Fascinating Fakery
Is synthetic data the panacea for an industry struggling with data quality issues?

Market research is caught in a relentless race towards speed, affordability and scalability, driven by the increasingly urgent demands of modern business. However, this pursuit comes at a price: data quality. The industry today is littered with poorly engaged respondents, bots, rushed completions and outright fraudulent entries. Now, generative AI has entered the room, capable of creating convincing "synthetic respondents."
This begs a critical question: should market researchers embrace AI-generated responses or is this a Pandora's box best left unopened?
The data quality struggle
Traditional surveys have long struggled with data quality.
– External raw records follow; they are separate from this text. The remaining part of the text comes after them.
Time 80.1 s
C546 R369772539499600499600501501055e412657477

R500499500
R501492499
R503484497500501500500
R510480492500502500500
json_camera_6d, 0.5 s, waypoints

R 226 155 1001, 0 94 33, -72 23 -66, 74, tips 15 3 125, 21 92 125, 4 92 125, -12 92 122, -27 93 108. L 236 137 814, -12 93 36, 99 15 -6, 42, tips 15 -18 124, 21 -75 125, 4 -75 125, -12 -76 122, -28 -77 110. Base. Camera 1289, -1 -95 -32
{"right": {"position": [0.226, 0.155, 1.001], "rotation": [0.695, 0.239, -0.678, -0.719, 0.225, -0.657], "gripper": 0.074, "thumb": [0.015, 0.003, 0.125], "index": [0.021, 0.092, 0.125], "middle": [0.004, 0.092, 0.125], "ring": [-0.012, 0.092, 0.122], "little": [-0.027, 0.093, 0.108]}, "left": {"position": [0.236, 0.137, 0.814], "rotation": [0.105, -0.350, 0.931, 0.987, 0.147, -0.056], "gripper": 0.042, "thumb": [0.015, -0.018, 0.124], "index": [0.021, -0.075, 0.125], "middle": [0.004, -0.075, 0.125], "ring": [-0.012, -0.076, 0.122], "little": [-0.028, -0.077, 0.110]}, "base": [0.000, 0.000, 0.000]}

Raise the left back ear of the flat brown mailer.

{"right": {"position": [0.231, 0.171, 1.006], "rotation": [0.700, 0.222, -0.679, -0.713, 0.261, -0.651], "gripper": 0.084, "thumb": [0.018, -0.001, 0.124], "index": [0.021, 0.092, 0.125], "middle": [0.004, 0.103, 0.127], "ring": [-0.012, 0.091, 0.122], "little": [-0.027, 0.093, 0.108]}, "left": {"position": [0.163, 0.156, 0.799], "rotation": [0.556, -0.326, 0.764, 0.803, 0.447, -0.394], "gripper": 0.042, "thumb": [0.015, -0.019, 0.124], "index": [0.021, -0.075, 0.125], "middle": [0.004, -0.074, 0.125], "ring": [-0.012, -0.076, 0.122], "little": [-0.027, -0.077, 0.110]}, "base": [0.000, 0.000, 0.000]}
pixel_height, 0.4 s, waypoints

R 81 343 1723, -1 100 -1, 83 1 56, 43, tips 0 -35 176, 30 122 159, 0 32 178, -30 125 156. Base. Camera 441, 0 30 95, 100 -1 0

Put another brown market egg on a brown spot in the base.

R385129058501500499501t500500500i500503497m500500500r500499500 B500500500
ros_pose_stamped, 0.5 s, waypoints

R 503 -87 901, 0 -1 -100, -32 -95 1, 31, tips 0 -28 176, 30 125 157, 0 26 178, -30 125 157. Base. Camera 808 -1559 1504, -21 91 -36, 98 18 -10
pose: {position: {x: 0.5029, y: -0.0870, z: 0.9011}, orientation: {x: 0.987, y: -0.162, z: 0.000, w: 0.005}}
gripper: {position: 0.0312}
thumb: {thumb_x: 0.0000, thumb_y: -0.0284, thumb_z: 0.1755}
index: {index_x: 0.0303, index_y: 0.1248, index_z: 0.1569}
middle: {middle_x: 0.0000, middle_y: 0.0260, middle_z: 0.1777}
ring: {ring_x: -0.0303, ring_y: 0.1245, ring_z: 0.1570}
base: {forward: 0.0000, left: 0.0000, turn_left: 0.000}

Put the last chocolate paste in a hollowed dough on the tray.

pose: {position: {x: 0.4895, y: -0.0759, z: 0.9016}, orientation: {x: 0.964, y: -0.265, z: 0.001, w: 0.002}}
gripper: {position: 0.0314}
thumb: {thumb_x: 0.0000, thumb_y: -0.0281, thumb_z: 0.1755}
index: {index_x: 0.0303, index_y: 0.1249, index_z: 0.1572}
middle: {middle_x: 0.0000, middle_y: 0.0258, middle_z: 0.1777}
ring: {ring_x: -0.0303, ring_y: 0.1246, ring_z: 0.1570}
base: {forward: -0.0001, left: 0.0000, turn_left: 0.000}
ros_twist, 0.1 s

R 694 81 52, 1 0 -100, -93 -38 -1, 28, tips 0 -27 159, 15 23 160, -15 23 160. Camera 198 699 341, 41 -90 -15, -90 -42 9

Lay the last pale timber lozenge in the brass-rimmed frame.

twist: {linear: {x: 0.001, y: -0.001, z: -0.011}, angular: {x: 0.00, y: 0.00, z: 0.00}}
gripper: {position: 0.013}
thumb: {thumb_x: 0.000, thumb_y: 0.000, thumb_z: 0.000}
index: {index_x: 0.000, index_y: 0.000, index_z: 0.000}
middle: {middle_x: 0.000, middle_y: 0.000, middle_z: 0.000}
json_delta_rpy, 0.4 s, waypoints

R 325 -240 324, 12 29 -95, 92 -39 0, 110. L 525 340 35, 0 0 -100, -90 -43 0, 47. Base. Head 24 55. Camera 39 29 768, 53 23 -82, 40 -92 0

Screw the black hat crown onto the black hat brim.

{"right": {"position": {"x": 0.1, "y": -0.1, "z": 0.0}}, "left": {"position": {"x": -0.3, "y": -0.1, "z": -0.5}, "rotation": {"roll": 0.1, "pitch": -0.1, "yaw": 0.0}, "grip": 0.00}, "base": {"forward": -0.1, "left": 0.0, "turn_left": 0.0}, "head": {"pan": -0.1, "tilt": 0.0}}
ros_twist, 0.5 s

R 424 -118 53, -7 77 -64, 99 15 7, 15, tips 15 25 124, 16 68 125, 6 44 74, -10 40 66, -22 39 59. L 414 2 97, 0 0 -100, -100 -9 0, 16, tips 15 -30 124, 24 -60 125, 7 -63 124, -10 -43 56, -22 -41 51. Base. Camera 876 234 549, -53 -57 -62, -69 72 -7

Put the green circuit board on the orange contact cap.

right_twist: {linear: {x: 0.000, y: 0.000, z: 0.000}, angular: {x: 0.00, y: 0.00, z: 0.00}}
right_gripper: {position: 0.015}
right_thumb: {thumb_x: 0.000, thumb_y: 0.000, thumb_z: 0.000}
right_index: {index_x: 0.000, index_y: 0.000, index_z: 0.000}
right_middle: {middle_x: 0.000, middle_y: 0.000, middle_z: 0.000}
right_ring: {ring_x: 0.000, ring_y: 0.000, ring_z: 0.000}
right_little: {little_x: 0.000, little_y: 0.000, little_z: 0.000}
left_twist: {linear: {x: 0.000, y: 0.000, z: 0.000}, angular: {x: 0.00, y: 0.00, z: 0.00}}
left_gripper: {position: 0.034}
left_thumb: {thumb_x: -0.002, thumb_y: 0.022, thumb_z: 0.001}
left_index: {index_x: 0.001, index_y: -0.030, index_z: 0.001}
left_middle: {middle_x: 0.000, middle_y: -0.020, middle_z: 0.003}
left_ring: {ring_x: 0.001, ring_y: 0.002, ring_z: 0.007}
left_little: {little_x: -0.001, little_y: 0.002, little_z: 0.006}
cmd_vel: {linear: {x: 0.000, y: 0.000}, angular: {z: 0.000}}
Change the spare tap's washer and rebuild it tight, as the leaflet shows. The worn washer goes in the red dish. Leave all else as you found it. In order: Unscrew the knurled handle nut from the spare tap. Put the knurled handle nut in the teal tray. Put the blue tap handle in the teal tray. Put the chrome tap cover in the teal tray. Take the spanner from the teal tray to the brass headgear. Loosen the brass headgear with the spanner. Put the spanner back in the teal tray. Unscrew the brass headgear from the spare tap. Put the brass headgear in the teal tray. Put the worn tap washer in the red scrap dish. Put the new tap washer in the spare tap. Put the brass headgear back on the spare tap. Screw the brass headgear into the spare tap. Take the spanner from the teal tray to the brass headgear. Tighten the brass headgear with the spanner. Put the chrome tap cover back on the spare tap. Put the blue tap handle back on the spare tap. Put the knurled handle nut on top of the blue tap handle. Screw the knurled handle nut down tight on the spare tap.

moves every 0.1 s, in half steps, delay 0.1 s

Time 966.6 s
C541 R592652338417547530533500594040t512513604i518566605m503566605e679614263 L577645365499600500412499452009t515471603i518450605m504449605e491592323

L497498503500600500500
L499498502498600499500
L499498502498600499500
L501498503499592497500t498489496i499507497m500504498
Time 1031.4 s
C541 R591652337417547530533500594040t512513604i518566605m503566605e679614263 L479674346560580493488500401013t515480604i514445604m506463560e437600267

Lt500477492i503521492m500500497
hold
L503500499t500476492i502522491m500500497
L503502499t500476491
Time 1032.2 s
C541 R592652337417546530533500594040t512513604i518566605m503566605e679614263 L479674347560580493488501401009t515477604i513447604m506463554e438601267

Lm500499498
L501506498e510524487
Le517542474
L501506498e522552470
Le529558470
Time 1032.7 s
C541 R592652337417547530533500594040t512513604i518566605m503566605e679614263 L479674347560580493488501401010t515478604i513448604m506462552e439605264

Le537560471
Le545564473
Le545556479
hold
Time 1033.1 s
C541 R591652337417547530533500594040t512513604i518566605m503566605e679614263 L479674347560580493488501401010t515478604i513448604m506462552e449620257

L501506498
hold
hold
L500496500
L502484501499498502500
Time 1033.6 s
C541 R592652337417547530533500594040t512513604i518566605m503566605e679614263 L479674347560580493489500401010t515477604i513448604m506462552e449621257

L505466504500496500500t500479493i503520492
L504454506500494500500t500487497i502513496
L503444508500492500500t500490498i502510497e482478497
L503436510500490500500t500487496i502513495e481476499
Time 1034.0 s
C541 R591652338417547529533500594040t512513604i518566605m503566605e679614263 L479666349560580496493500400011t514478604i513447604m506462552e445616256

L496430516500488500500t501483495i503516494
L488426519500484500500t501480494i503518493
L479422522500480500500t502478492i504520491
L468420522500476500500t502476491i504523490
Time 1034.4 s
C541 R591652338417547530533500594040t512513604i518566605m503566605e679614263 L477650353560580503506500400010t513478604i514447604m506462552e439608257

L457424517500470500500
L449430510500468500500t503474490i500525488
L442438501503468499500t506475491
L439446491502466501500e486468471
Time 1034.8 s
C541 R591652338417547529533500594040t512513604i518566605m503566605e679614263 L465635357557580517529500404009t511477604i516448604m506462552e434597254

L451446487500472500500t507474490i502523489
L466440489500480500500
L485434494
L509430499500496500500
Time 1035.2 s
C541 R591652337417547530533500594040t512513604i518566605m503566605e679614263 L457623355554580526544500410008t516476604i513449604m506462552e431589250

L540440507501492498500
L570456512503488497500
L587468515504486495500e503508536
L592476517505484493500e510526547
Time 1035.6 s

Speeders who race through surveys without thoughtful consideration, straight-liners who select the same answer repetitively and random clickers who choose options without engaging, are not just annoyances, they actively undermine insight integrity. Many panellists are driven by incentives, turning data collection into a transactional, rather than reflective, exercise. Add to this the widespread issue of survey fatigue, exacerbated by lengthy, tedious or poorly designed questionnaires and the conditions are ripe for low-quality responses. These concerns become especially evident in open-ended questions, where copy-pasted answers and shallow insights often dominate. Before even considering AI-generated text, much of the qualitative input we currently receive is already alarmingly thin.
Enter generative AI
Enter generative AI, presenting itself as both intriguing and potentially problematic. Synthetic respondents are essentially AI-generated outputs that simulate human responses. These virtual participants can convincingly articulate answers to survey questions, extracted from extensive language models trained on vast datasets of human-produced text. Academia and commercial businesses have already begun experimenting with this technology, attracted by its substantial promise: faster turnaround times, dramatically reduced costs and the ability to simulate niche or difficult-to-reach populations effortlessly. In addition, synthetic respondents offer the unique ability to rigorously scenario-test surveys, ensuring robustness before deployment to real-world audiences.
Ethical minefield and bias
However, synthetic data represents an ethical and methodological minefield. Central among these issues is validity: can an AI truly replicate nuanced human behaviour, complete with emotional responses, subtle biases and unpredictable cognitive patterns? AI-generated outputs might sound plausible but they lack genuine lived experiences and authentic emotional engagement. Furthermore, transparency becomes paramount. Shouldn't clients and stakeholders be explicitly informed when synthetic data has influenced - or replaced - real participant responses? Without transparency, trust and credibility in market research could be severely compromised.
Bias amplification poses another significant risk. AI models inherit and reflect the biases present within their training datasets. If unchecked, synthetic respondents might unwittingly perpetuate or even exacerbate existing stereotypes, inadvertently shaping business strategies around fundamentally flawed insights. Equally troubling is the risk of overconfidence. Beautifully constructed but ultimately ungrounded responses can create a dangerous illusion of insight, potentially leading researchers down misguided strategic paths.
Legitimate uses
There are, however, legitimate and constructive uses for synthetic data, provided clear boundaries are maintained. Pre-testing survey logic or refining wording is an ideal candidate, offering a practical, low-risk entry point into synthetic applications. AI-generated responses can also be beneficial for creating "expected" outputs that train or validate analytical models. Additionally, synthetic respondents can spur creativity and idea generation in the exploratory phases of qualitative research.
But there are clear ethical lines that must not be crossed. Replacing genuine respondents entirely in quantitative studies is deeply problematic, undermining the very essence of market research - authentic human understanding. Equally concerning is mixing real and synthetic data without disclosure, a practice that risks deceit and erodes stakeholder trust. Using synthetic data to artificially "validate" findings also threatens methodological integrity, distorting reality and potentially leading to misguided business decisions.
The implications for the market research industry
The rise of synthetic data carries profound implications for market research professionals. AI literacy is increasing rapidly. The industry needs to take stock and think about how to critically assess AI-generated outputs, distinguishing between genuine human insight and artificially intelligent mimicry. Data quality needs reframing: beyond merely eliminating poor respondents, researchers must now rigorously question the origins and authenticity of every data point. This evolution necessitates updated industry standards and ethical guidelines, explicitly addressing the legitimate use and disclosure of synthetic data.
While caution is essential, outright dismissal of synthetic respondents should be avoided - for the moment at least. Generative AI undoubtedly holds potential for innovation and efficiency in market research. The challenge lies in harnessing this potential responsibly. The industry should proceed with a balanced mix of curiosity and vigilance, prioritising transparency, rigorous methodology and the preservation of trust above all else.